The fate of the Russian Ostdeutsche was that of expulsion and flight when the Soviet Union invaded Muscovy and the Caucasus in the late 1970s. The German population in Russia, believed to have numbered in the 1 to 2 million range, was either expelled or fled westwards as Soviet armies advanced, both because of an order from retreating German authorities and because of propaganda of Soviet atrocities against Germans. This large refugee population emigrated and settled across Europe. Ingria Germans mostly settled in the neighboring Baltics, in the process displacing the native Baltic and Estonian populations, whilst many Volga Germans and other Germans residing in Russia migrated into the Ukraine; many in particular migrated to Gotenland. A minority resettled back in Germany.
The expulsion and flight of Germans from Russia is a cause for animosity between Germany and the Soviet Union.
Ukrainian Ostdeutsche
The Ukraine was historically home to a significant German minority, mostly within Volhynia and around the Black Sea. Like with many of the German minorities in the former Russian Empire, many Ukrainian Germans opted to migrate to the United States or elsewhere with mounting anti-German sentiment in Russia.
The conquest of the Ukraine by Germany in World War II resulted in a new colonization program as part of the Generalplan Ost. In places like Crimea, colonization was exceptionally successful, however as the Nazis intended for Ukraine to serve as a breadbasket to be exploited rather than as a settler colony like Ostland, German colonization remained limited.

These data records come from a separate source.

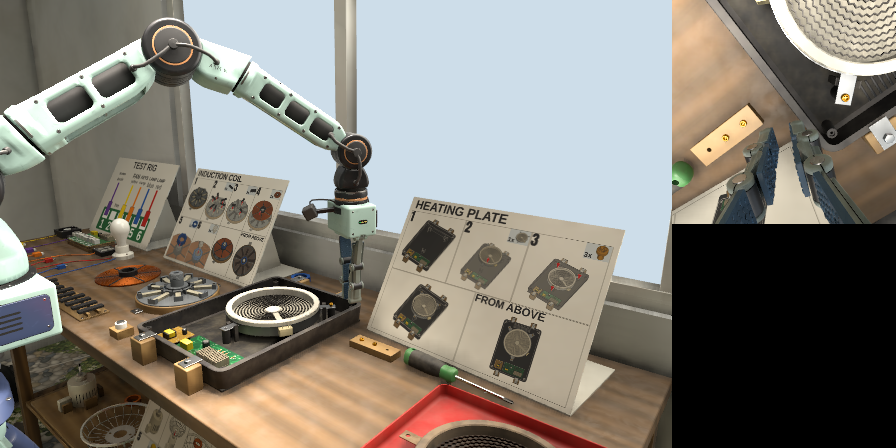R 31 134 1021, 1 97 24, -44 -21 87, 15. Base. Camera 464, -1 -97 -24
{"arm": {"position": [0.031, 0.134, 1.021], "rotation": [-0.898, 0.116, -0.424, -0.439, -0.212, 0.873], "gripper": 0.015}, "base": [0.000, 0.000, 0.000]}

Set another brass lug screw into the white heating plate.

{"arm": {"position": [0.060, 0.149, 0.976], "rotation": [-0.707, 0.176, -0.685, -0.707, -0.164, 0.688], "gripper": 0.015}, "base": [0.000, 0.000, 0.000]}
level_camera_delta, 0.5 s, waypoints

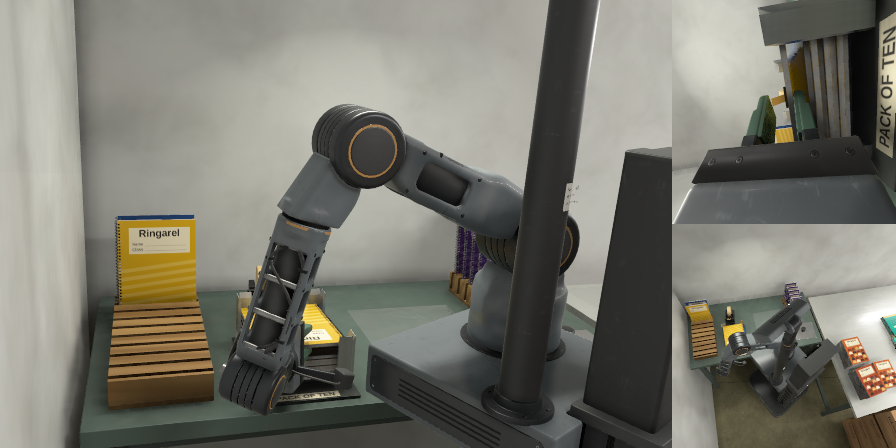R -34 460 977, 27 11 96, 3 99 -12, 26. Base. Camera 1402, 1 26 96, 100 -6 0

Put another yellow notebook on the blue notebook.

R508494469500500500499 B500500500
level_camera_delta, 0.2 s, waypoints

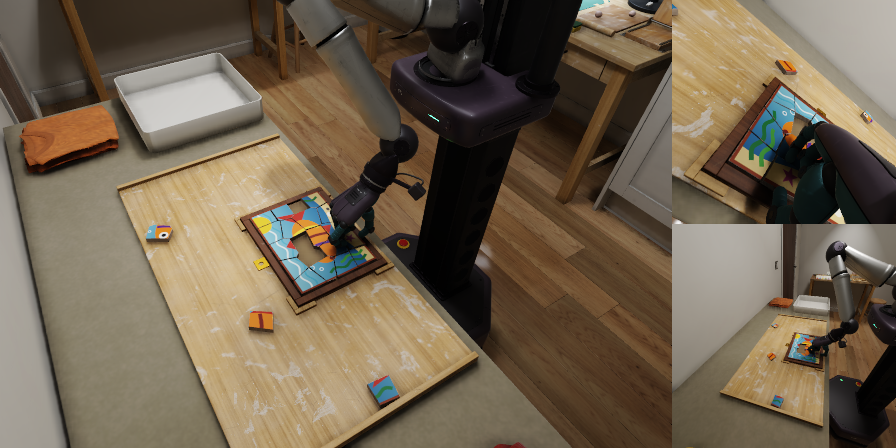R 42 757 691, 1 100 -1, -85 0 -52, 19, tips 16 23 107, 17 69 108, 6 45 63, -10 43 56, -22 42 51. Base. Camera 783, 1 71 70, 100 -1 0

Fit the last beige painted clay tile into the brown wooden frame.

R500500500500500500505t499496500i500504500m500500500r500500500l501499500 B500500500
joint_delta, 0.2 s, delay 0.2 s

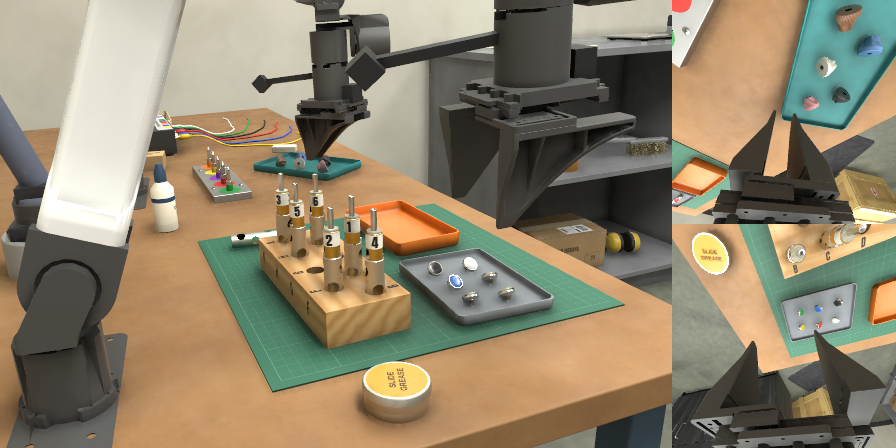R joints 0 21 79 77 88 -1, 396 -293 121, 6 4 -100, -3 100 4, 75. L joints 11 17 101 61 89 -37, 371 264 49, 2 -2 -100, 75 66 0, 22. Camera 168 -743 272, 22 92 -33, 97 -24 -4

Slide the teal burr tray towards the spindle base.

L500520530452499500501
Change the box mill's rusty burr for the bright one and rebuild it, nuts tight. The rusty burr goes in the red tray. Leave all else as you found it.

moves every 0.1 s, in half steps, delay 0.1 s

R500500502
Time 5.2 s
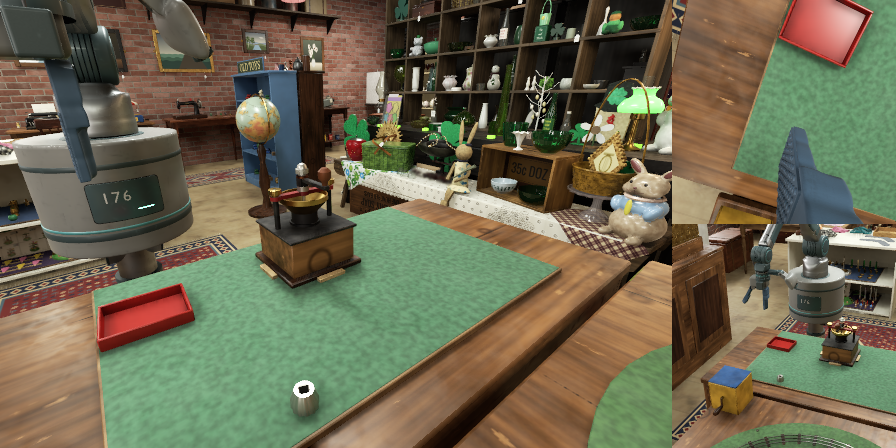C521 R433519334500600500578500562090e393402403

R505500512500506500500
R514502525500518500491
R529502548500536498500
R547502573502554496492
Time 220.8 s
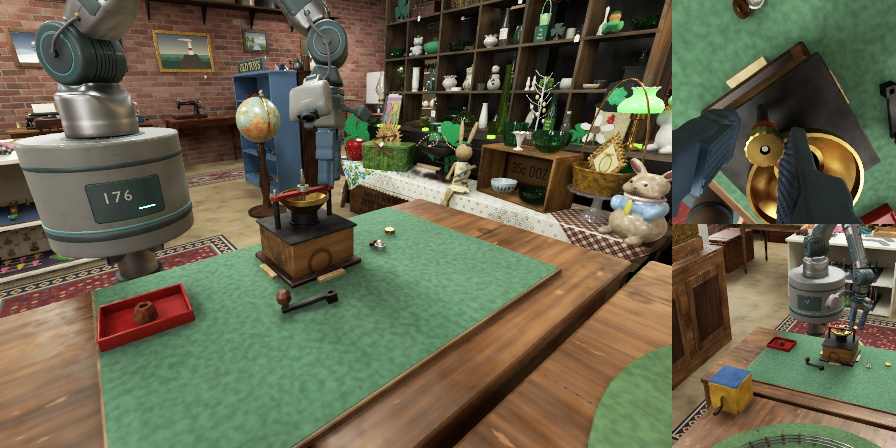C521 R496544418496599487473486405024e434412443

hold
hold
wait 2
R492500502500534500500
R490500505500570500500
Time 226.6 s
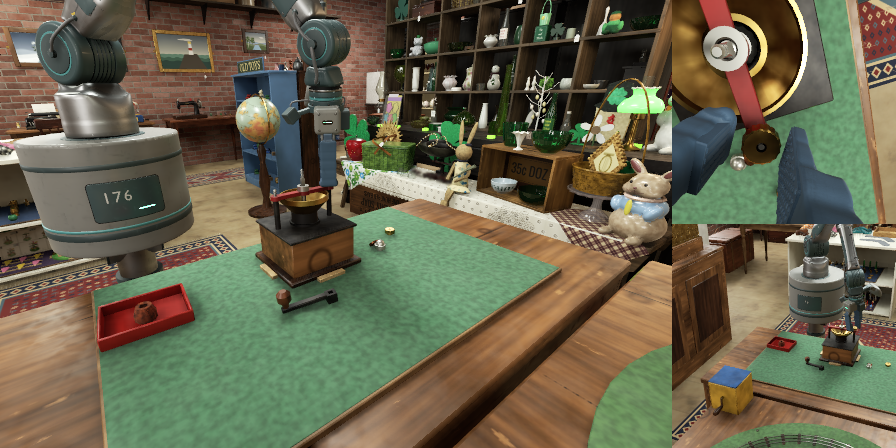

The Volhynia Germans and Black Sea Germans partially benefited from the racial hierarchy that the Nazis had established, but many of these Germans had emigrated elsewhere or had assimilated in with the local Russian or Ukrainian populations, dwindling their numbers.
The 1970s saw a "Heim ins Reich" movement conducted by Germany that called for groups like the Ukrainian Ostdeutsche to return to Germany. Most colonists in Ukraine opted against repatriation, choosing instead to remain in Ukraine. Ukraine today is still home to a significant German minority, but their numbers have been dwindling as communities either die off or migrate back to Germany. Of those who do migrate back to Germany, most have opted to move to Gotenland.